Of course it was Sam and Brittany. Everyone else panicked, cried, or stayed in fierce denial. But the blonde duo shared a knowing look once news got out that some people went crazy in New York and started biting people. It was like some amplified domino effect, because those people who were bitten just kept the momentum going and started biting people themselves. Biting is putting it lightly. They were straight up eating people right in Time Square. How fucked up is that? The city is so squashed (seriously, how can you even breathe when there are so many people?) that it only took a day for the damn place to be overrun by some crazed cannibals. The incubation period for this was ridiculously short. Like how long it takes Heroin to get to your brain kinda short. Shit's crazy. Then one day later people starting biting each other in Lima. By then, the Scooby gang was already here, safe and sound.

All because of Sam and Brittany. Apparently, Sam was way into conspiracy theories and monsters and strange phenomena. Kinda like Mulder accept way more geeky. So, Trouty mouth had these maps of lakes and the general layout of Lima with circles(color coded) around certain areas. And fucking lists! After her manic freak out, Berry looked like she was going to ravish the boy(not literally) once she saw his organization skills. Don't get me wrong. She wasn't into trouty at all. It's just that my hobbit gets all hot and bothered when things are ridiculously planned out. Ten minutes after, she pulled me into the nearest closet and showed me her appreciation. I had nothing to do with planning all that shit out, but hey, it worked for me. I had tried comforting her while she ranted on about never going to Broadway now. Then Sam goes and pulls out his geeky maps and she snaps out of her crazy just like that. She's insane, I swear.

The only problem was that the maps and plans were centered around Sam's old house. The Fabrays were a secondary choice, but since Quinn's mother hardly kicked her alcohol habit, all she had in her cupboards were bottles of vodka and gin. Minimal food. Everyone else opted for my place since it was the next biggest house, but I vehemently declined because I knew Berry had the biggest house of us all. They just hadn't known at the time. That information was something only she and Puck shared.

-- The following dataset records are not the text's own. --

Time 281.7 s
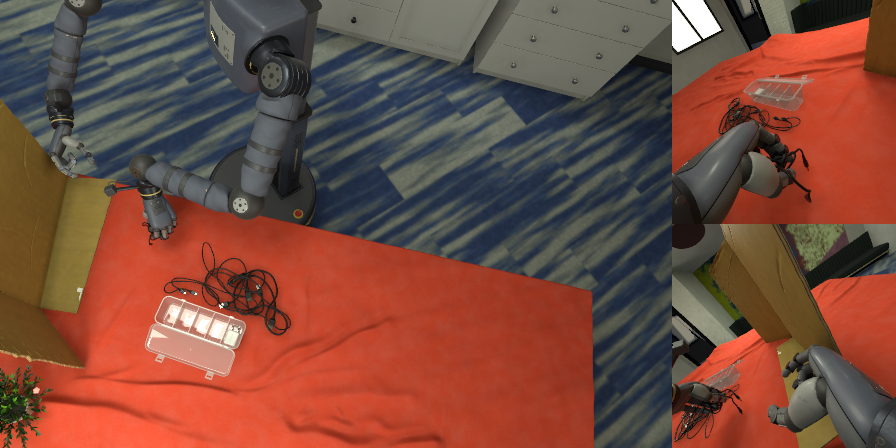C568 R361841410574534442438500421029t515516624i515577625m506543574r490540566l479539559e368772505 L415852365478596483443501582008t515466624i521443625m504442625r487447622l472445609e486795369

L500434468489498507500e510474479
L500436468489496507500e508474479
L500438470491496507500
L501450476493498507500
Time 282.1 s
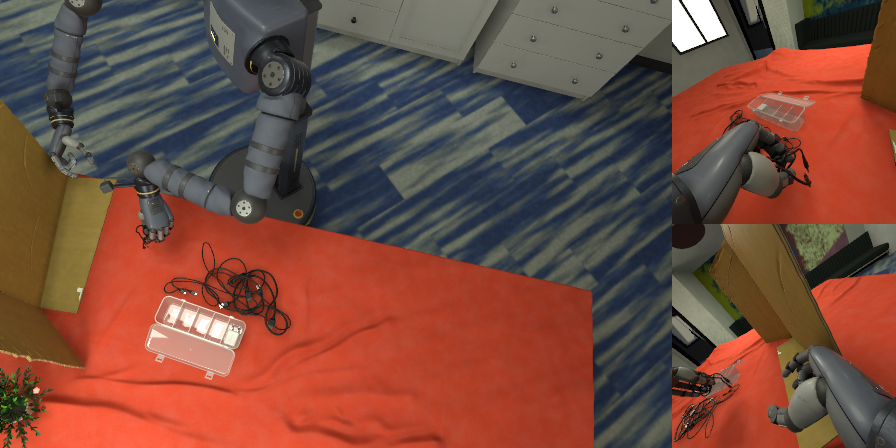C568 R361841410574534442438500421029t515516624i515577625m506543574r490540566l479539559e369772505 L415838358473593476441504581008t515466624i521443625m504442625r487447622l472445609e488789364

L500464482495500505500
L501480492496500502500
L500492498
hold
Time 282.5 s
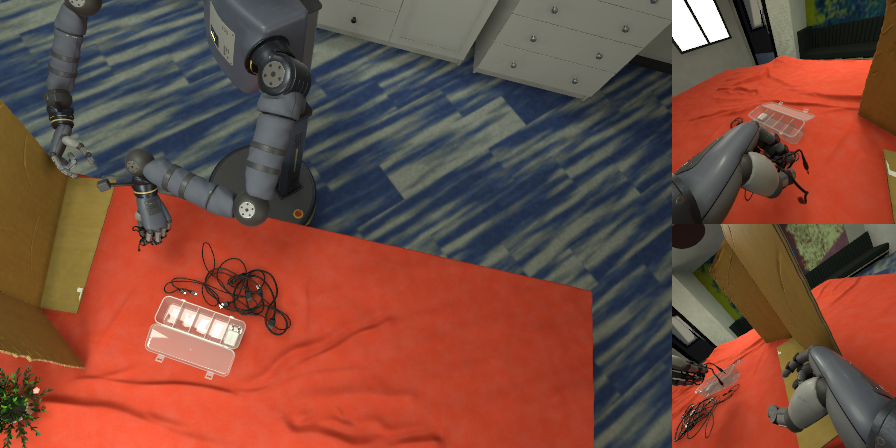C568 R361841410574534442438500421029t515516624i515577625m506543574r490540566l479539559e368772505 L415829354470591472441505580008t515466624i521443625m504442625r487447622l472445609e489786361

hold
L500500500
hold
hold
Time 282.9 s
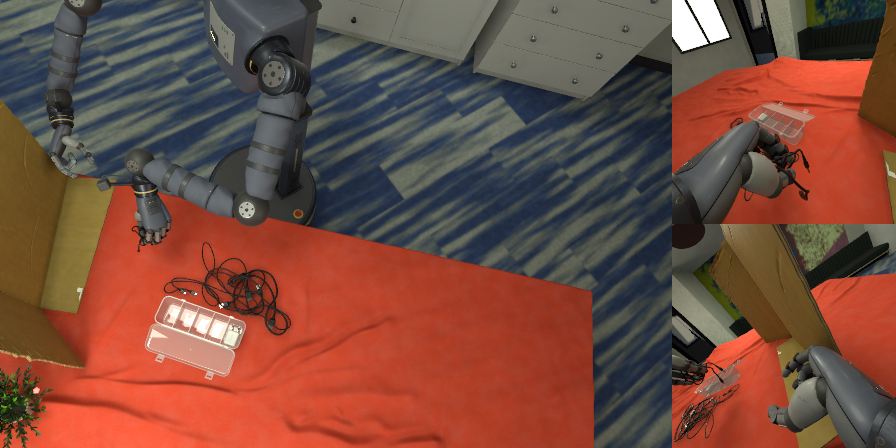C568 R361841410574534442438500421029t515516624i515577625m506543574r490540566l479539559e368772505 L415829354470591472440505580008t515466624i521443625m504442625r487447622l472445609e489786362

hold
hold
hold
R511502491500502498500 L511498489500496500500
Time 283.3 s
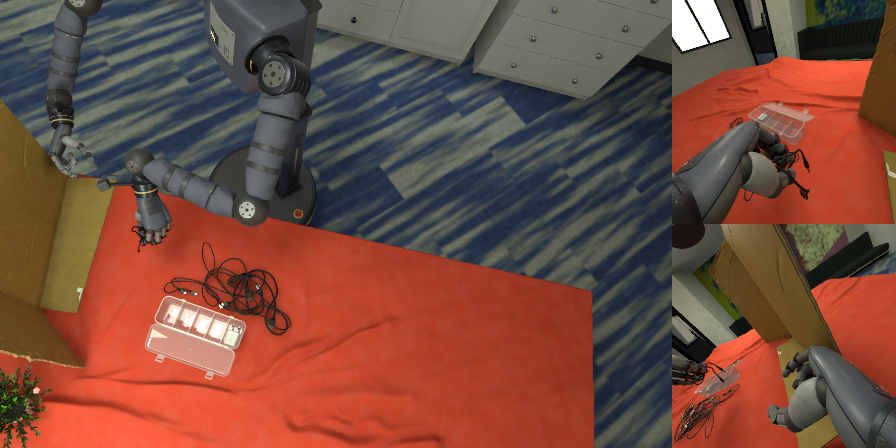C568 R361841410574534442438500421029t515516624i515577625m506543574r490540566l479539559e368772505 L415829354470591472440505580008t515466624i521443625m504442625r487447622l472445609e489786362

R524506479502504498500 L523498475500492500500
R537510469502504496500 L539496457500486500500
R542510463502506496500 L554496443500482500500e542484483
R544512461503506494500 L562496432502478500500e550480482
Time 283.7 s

It was strange how luck we were to be safe, yet adult-less. All the Glee members were riding back from Regionals when the bus driver stopped the bus after listening to a radio announcement. Everyone was too loud to hear it themselves, but the driver yelped, pulled over, stopped the car and just high-tailed it out of there. It took 20 minutes for everyone to realize that he wasn't coming back. Mr. Shue insisted they stay a little longer just in case. Puck turned on the car to turn the heater on, and that's when everyone heard the radio static and the announcement.

Shelby and Beth were picked up on the way to this mansion. Berry Manor. Of course, everyone freaked out because, hellooo, Berry has a mansion?

So now, I'm here, sipping some concoction of lemonade with mint that Rachel made. It was actually pretty good. It's been two weeks since everything spun out of control. Everyone is dealing with this in their own ways.

Berry is strange on any given day, adorably so. It's only fitting that she'd cope with this ..well, strangely.

I'm on the second story balcony keeping watch with a kick ass gun. Mister Berries had a gun collection, much to their daughters horror.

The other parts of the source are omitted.